COMM: For some the MDGs represent an even more ambitious agenda than eradicating poverty. They’re about restoring faith in multilateralism – the dream of a common global project that can unite a divided world.
POUL NIELSON: It’s not about a country here or a donor there playing the heroic role or doing something nice in Africa, it’s the organisation of it, the globalisation of it. Everybody talks about the international society, the shared - we don’t have one. Some of us are trying to create one, and the MDGs is a tool in that endeavour.
INTERVIEWER: Isn’t the problem about a common global project that everybody leaves it to everybody else? Nobody really takes the responsibility?
HILDE FRAFJORD JOHNSON: There’s always a risk of that. And I think that in this case, there is a difference, because we have not only agreed some vague formulations on the declaration of the UN conferences, but we’ve actually made commitments…

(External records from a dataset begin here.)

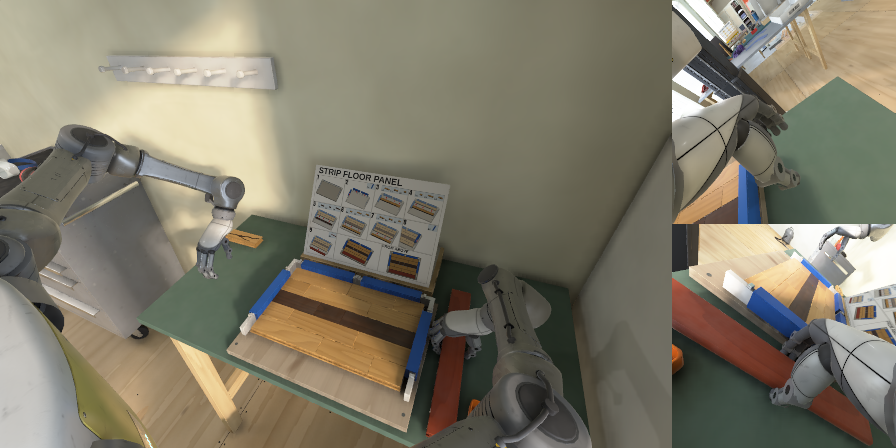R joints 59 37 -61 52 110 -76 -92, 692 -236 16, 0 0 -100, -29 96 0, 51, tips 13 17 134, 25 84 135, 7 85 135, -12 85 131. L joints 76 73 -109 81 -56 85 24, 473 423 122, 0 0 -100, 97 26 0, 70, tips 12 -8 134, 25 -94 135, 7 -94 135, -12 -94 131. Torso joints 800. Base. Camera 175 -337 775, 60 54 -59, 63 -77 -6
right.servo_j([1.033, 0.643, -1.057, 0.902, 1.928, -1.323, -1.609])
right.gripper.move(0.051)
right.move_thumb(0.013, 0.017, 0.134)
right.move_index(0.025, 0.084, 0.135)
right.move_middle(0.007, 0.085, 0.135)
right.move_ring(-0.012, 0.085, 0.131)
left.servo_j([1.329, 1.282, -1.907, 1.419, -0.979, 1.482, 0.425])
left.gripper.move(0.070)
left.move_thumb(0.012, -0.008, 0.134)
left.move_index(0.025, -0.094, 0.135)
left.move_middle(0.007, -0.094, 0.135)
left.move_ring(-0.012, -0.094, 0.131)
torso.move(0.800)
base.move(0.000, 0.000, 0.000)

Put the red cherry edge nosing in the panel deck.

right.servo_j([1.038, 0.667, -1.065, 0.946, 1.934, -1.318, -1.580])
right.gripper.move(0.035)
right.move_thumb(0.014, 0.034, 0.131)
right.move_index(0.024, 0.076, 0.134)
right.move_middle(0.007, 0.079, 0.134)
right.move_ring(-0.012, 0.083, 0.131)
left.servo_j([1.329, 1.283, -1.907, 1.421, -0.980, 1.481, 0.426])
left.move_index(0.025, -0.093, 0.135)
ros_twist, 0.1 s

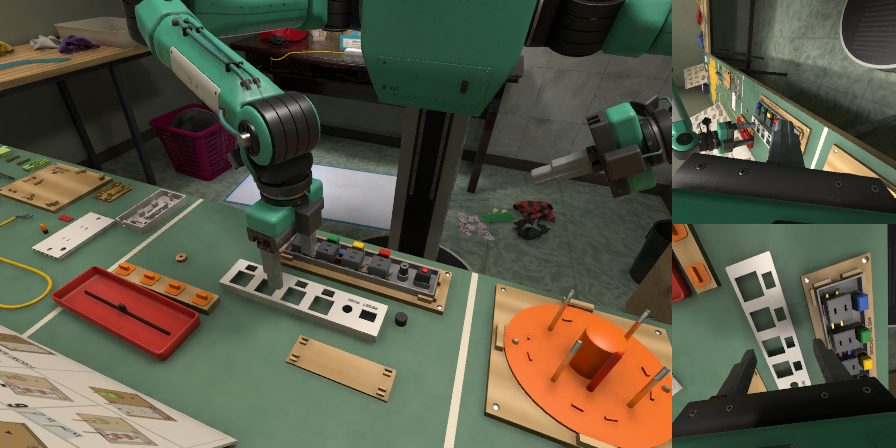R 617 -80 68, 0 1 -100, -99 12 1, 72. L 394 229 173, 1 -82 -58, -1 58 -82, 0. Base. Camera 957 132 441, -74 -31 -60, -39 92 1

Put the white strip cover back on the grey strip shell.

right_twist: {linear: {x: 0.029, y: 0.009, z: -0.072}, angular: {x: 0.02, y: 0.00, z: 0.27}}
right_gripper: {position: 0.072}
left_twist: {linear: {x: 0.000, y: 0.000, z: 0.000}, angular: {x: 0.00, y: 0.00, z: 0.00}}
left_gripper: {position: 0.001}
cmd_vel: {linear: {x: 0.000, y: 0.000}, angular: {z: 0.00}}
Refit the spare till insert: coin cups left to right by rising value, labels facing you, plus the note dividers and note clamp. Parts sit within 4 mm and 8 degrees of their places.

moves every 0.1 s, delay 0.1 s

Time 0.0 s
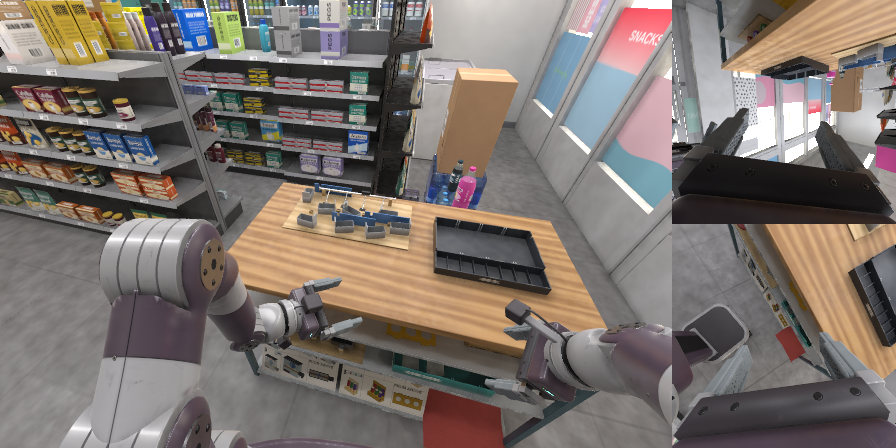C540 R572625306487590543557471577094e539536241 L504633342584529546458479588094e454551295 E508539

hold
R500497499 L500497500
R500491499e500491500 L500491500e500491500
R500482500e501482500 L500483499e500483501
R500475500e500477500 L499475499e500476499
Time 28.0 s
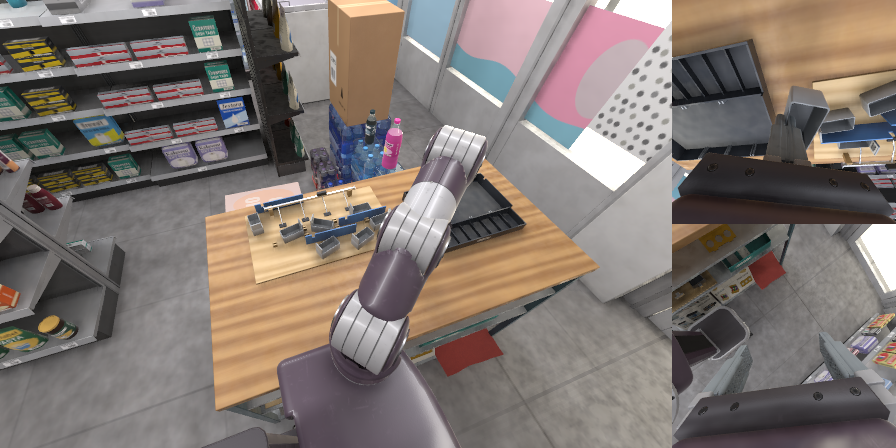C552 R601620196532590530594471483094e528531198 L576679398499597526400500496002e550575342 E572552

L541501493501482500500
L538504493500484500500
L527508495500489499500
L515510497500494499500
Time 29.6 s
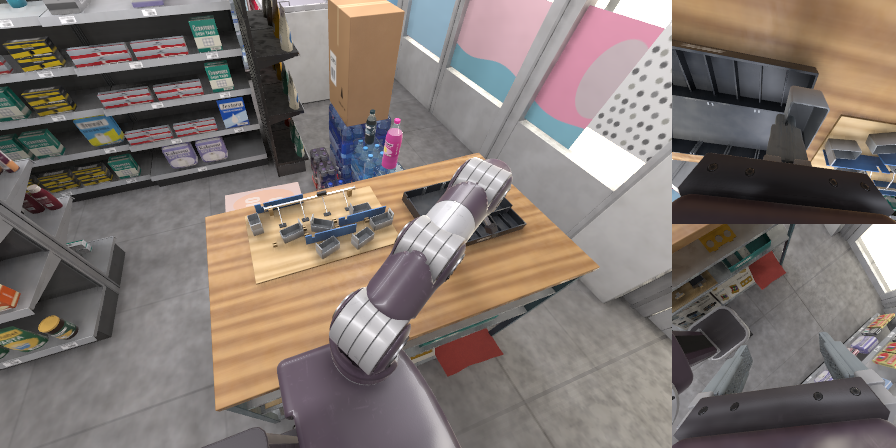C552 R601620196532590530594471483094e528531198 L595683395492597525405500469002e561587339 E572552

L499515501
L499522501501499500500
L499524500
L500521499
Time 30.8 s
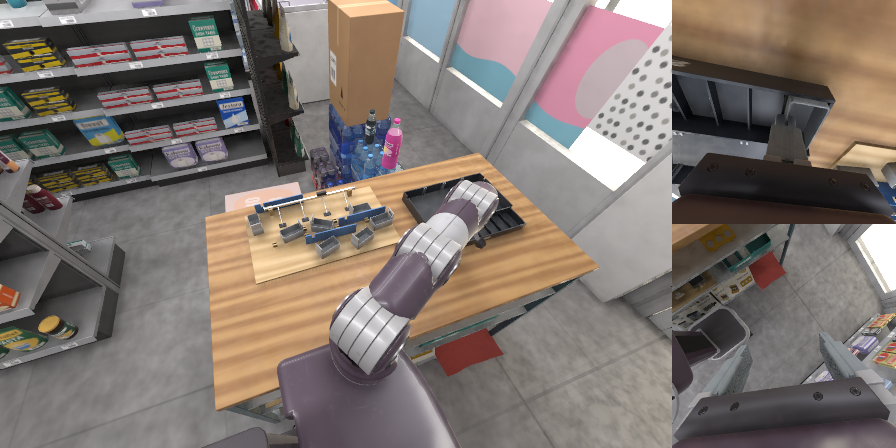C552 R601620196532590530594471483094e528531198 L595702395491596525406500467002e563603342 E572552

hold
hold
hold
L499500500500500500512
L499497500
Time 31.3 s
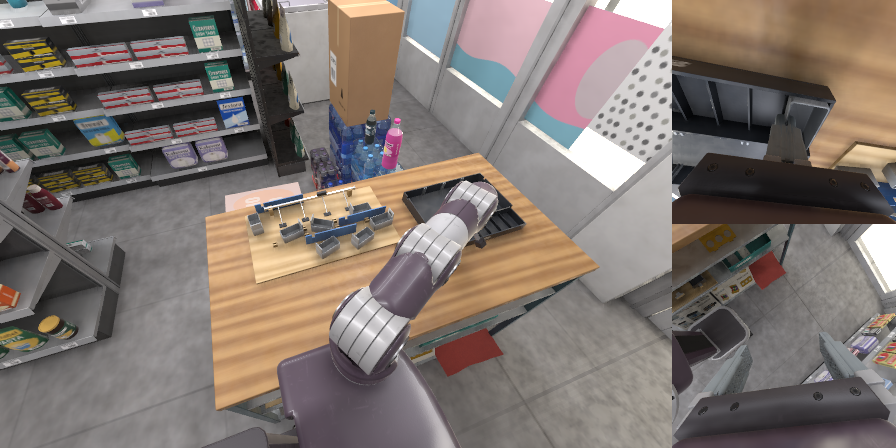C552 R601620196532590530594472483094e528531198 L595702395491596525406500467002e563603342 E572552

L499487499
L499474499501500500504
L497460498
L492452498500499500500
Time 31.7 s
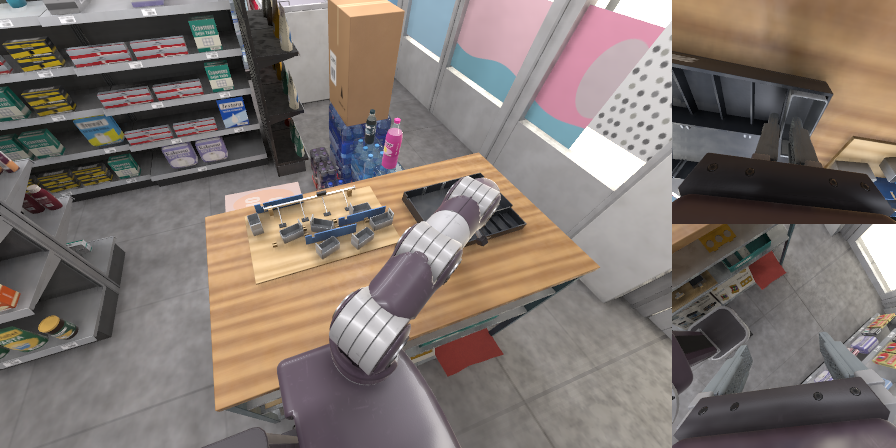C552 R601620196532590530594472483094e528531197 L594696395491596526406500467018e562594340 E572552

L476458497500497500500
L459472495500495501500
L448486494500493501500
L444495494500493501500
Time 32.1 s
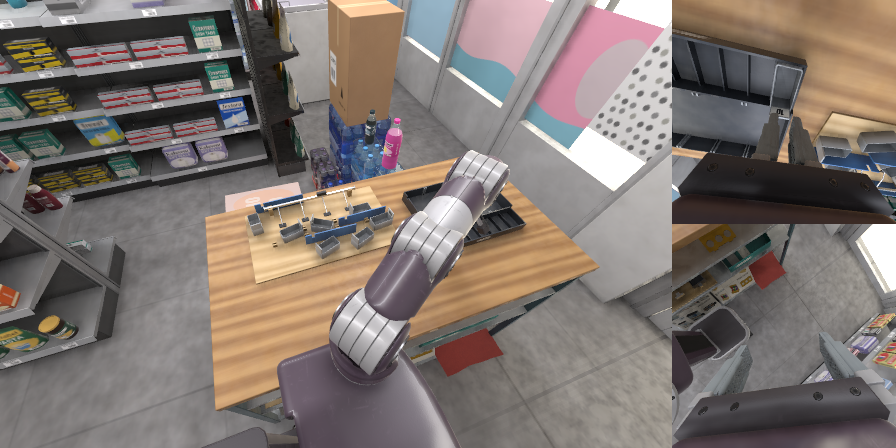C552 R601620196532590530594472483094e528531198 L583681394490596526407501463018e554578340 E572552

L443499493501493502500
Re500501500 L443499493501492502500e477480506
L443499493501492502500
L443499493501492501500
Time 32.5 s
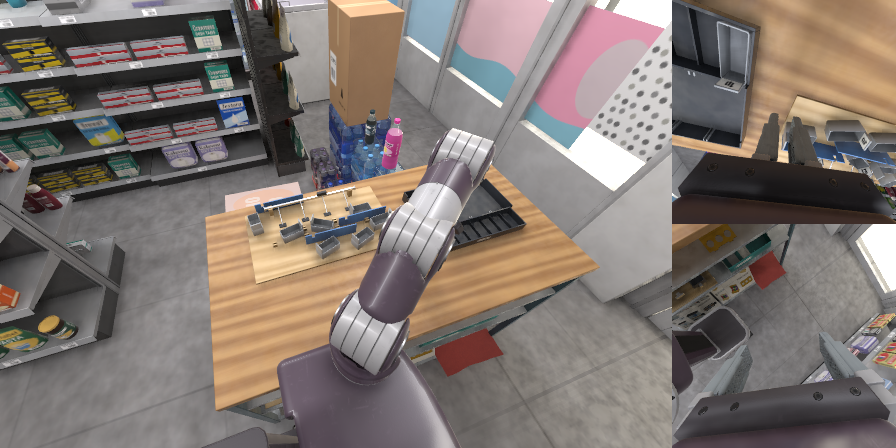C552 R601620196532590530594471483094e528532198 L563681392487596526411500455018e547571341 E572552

The poor countries have to improve their governance, the way they are running their business, and we have to improve both trade, debt and aid conditions. And actually what we see now is that there is a mobilization around these goals – we have agreed on the goals and on how to reach them.
COMM: But whatever the grand political agenda behind them, the MDGs represent modest targets. Little more, really, than a decent life - for everyone.
EVELINE HERFKENS: It’s basically very simple – investment, clean water, preventable diseases, primary education, schooling, public health systems, simple investments… It took us in northern Europe a century, it took Japan half a century, Korea a quarter of a century.
What we did, we can do on a worldwide scale, if we get our act together.